Apple's Mac Pro - A True PowerMac Successor
by Anand Lal Shimpi on August 16, 2006 12:27 PM EST- Posted in
- Mac
iLife '06 Performance with iPhoto, iMovie HD and iDVD
One of the benefits of OS X and Apple's application suites is that most of the applications are already properly threaded. Even though you wouldn't expect it, iPhoto is threaded quite well and thus our import photos test gets a speedup from going to quad cores.
The test is simple; we timed the import of 379 photos into iPhoto which, believe it or not, is quite CPU intensive and not as I/O bound as you'd think.
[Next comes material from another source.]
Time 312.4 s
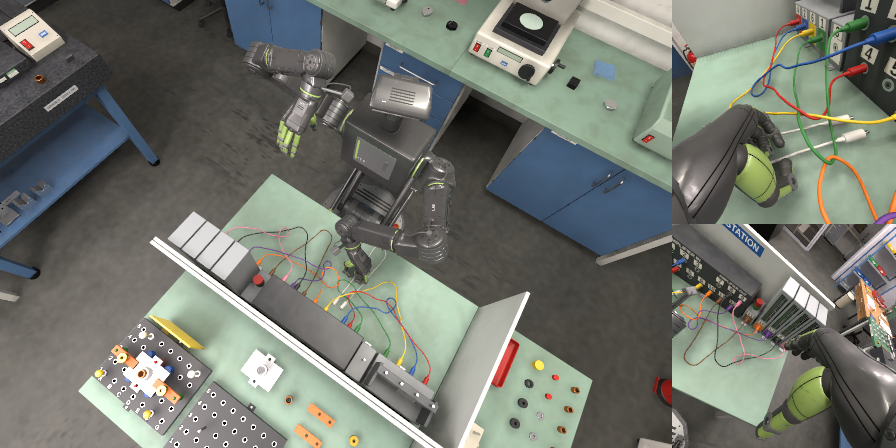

After we got the time we divided it into 379 to get the number of pictures imported per second. We included the performance of a hypothetical dual core Mac Pro in addition to the native quad offerings in order to provide a good point of comparison to the dual processor PowerMac G5s.
Although there's a slight performance boost when going from dual to quad core (6.9%), this test is largely dependent on clock speed within a single microprocessor architecture. Comparing the Woodcrest based Xeons to the older G5s is no contest, at 2.0GHz the Mac Pro is already 14% faster than the 2.5GHz PowerMac G5; even if we account for the dual vs. quad core comparison, the 2.0GHz Mac Pro is still noticeably faster than the G5.
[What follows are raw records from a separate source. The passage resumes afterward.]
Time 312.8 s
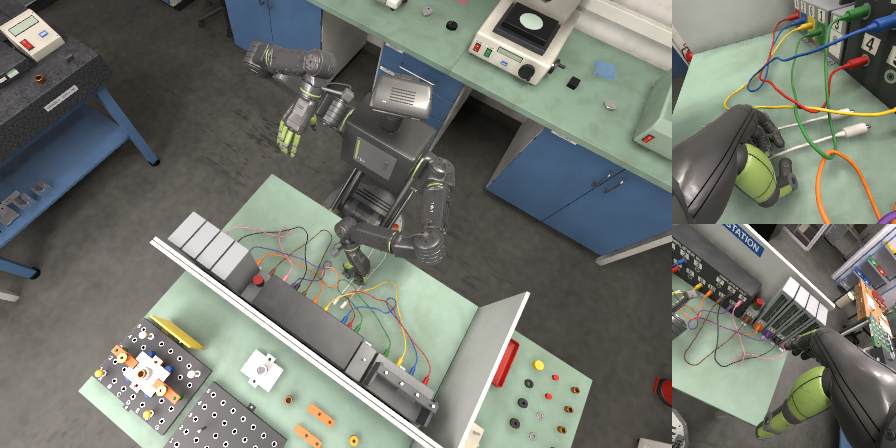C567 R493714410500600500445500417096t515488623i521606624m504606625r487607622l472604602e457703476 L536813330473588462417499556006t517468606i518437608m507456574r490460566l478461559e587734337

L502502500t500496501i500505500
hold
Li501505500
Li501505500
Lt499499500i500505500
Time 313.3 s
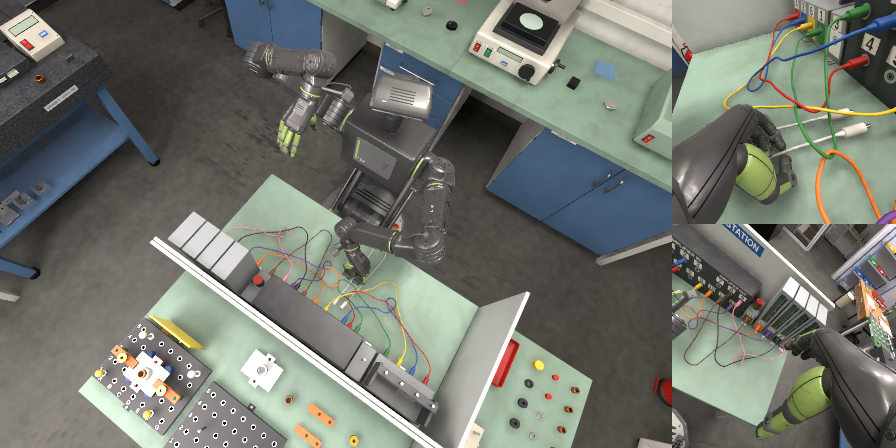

The next application we looked at was iMovie HD. There are two primary focuses for performance in iMovie HD, video import speed (if you are dealing with a non-DV or non-iSight video source) and effect rendering speed. We focused on the latter, measuring the time it takes to render the most CPU intensive transition and video effect in iMovie HD.
Our Macs have gotten a little too fast for the billow transition test, as the Mac Pro 2.66GHz can now complete the test in 3 seconds flat. All of the Mac Pros here are faster than the PowerMac G5s, which is what we'd expect given what we learned in the iMac Core Duo vs. iMac G5 article.
Rendering the "Electricity" Video FX sees no benefit going from dual to quad cores, but the Mac Pro doesn't need it as the 2.0GHz configuration is already 26.5% faster than the PowerMac G5 2.5GHz.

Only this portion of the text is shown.